Use a Pipeline When Preprocessing Matters

Once you choose a feature representation, put preprocessing and model training into one pipeline when possible. That keeps train and inference behavior consistent.

For dense numeric inputs, scaling is often helpful too.

1from sklearn.pipeline import Pipeline
2from sklearn.preprocessing import StandardScaler
3from sklearn.neural_network import MLPClassifier
4
5pipeline = Pipeline([
6    ("scale", StandardScaler()),
7    ("mlp", MLPClassifier(hidden_layer_sizes=(32, 16), max_iter=800, random_state=42)),
8])

This does not solve variable length by itself, but it improves the full workflow once the features are fixed-width.

Sometimes a Different Model Is Better

If sequence order and long-range context are central to the problem, padding data into MLPClassifier may not be the best design.
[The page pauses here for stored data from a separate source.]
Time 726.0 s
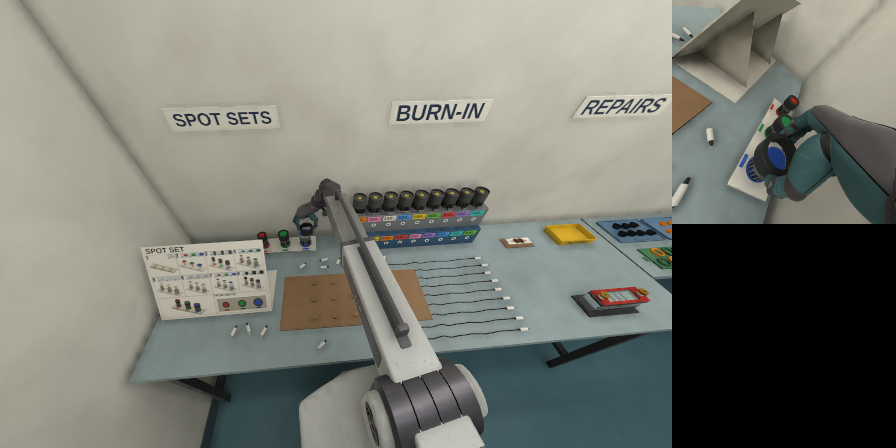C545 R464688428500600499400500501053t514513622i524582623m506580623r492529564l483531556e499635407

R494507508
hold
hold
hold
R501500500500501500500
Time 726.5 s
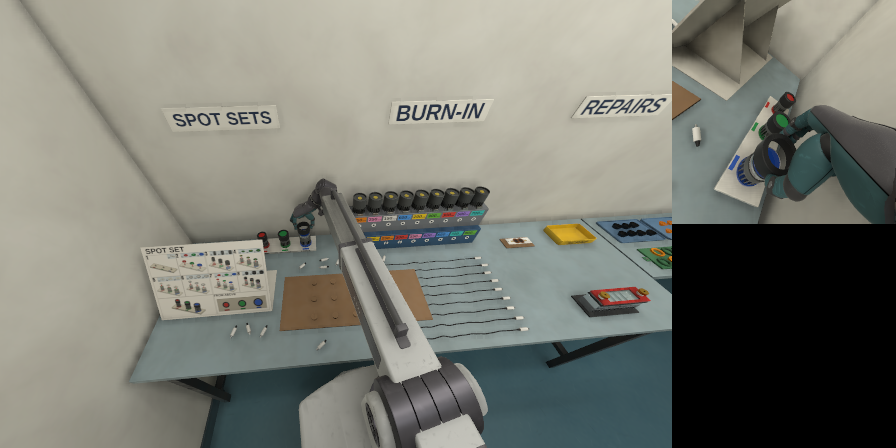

Recurrent models, transformers, or other sequence-aware architectures may fit the problem better.

That said, a fixed-feature scikit-learn pipeline is often much faster to build and easier to debug, so it can still be the right baseline.

Common Pitfalls

A common mistake is trying to pass ragged Python lists directly into MLPClassifier.fit and expecting scikit-learn to infer the structure.

Another mistake is padding without thinking about how much information truncation destroys or how much noise the padding values add.

Developers also often mix training and preprocessing manually instead of using a pipeline, which makes later inference inconsistent.

Finally, if sequence order is essential, do not force the problem into a fixed-width MLP representation just because the API is convenient.

Summary

• 'MLPClassifier requires every sample to have the same number of features.'
• Convert variable-length inputs into fixed-width vectors before training.
• Padding, truncation, summary features, and vectorization are the main strategies.
• Use pipelines so preprocessing and training stay consistent.
• Reconsider the model choice if the task truly depends on sequence structure.